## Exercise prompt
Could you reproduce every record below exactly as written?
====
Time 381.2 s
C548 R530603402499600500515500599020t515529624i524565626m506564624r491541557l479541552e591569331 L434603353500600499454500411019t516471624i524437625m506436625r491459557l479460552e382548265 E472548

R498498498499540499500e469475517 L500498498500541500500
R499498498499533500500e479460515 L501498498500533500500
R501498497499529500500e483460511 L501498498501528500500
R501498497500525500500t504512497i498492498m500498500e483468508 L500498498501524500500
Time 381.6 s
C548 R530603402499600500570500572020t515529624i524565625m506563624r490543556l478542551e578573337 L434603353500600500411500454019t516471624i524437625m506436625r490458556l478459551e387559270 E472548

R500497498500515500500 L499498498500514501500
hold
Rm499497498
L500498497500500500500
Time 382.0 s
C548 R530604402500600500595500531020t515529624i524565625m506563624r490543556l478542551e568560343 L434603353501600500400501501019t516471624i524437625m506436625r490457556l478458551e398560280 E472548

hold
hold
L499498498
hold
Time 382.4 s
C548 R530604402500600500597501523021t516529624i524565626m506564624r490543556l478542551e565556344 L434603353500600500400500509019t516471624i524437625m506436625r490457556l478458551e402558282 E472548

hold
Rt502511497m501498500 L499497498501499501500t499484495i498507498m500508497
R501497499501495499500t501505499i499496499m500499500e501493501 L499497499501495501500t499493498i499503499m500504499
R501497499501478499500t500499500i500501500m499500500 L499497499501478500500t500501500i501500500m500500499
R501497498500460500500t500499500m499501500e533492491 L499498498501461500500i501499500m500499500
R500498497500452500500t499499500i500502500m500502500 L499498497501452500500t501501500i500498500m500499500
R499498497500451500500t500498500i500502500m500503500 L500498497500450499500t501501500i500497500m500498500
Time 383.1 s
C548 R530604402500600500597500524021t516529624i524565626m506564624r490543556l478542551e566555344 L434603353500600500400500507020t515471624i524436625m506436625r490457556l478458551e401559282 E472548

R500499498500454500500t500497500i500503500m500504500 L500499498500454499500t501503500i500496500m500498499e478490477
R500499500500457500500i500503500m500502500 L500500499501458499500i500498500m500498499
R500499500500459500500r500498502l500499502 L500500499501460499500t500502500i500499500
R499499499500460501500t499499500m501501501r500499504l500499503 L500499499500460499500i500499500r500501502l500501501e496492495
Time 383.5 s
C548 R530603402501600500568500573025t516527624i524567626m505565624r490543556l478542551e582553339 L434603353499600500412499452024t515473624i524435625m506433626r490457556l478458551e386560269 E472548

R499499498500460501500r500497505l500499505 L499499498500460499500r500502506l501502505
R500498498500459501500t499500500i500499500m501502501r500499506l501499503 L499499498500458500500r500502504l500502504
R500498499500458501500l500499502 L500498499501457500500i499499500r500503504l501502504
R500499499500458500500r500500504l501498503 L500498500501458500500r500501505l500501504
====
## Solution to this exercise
Time 381.2 s
C548 R530603402499600500515500599020t515529624i524565626m506564624r491541557l479541552e591569331 L434603353500600499454500411019t516471624i524437625m506436625r491459557l479460552e382548265 E472548

R498498498499540499500e469475517 L500498498500541500500
R499498498499533500500e479460515 L501498498500533500500
R501498497499529500500e483460511 L501498498501528500500
R501498497500525500500t504512497i498492498m500498500e483468508 L500498498501524500500
Time 381.6 s
C548 R530603402499600500570500572020t515529624i524565625m506563624r490543556l478542551e578573337 L434603353500600500411500454019t516471624i524437625m506436625r490458556l478459551e387559270 E472548

R500497498500515500500 L499498498500514501500
hold
Rm499497498
L500498497500500500500
Time 382.0 s
C548 R530604402500600500595500531020t515529624i524565625m506563624r490543556l478542551e568560343 L434603353501600500400501501019t516471624i524437625m506436625r490457556l478458551e398560280 E472548

hold
hold
L499498498
hold
Time 382.4 s
C548 R530604402500600500597501523021t516529624i524565626m506564624r490543556l478542551e565556344 L434603353500600500400500509019t516471624i524437625m506436625r490457556l478458551e402558282 E472548

hold
Rt502511497m501498500 L499497498501499501500t499484495i498507498m500508497
R501497499501495499500t501505499i499496499m500499500e501493501 L499497499501495501500t499493498i499503499m500504499
R501497499501478499500t500499500i500501500m499500500 L499497499501478500500t500501500i501500500m500500499
R501497498500460500500t500499500m499501500e533492491 L499498498501461500500i501499500m500499500
R500498497500452500500t499499500i500502500m500502500 L499498497501452500500t501501500i500498500m500499500
R499498497500451500500t500498500i500502500m500503500 L500498497500450499500t501501500i500497500m500498500
Time 383.1 s
C548 R530604402500600500597500524021t516529624i524565626m506564624r490543556l478542551e566555344 L434603353500600500400500507020t515471624i524436625m506436625r490457556l478458551e401559282 E472548

R500499498500454500500t500497500i500503500m500504500 L500499498500454499500t501503500i500496500m500498499e478490477
R500499500500457500500i500503500m500502500 L500500499501458499500i500498500m500498499
R500499500500459500500r500498502l500499502 L500500499501460499500t500502500i500499500
R499499499500460501500t499499500m501501501r500499504l500499503 L500499499500460499500i500499500r500501502l500501501e496492495
Time 383.5 s
C548 R530603402501600500568500573025t516527624i524567626m505565624r490543556l478542551e582553339 L434603353499600500412499452024t515473624i524435625m506433626r490457556l478458551e386560269 E472548

R499499498500460501500r500497505l500499505 L499499498500460499500r500502506l501502505
R500498498500459501500t499500500i500499500m501502501r500499506l501499503 L499499498500458500500r500502504l500502504
R500498499500458501500l500499502 L500498499501457500500i499499500r500503504l501502504
R500499499500458500500r500500504l501498503 L500498500501458500500r500501505l500501504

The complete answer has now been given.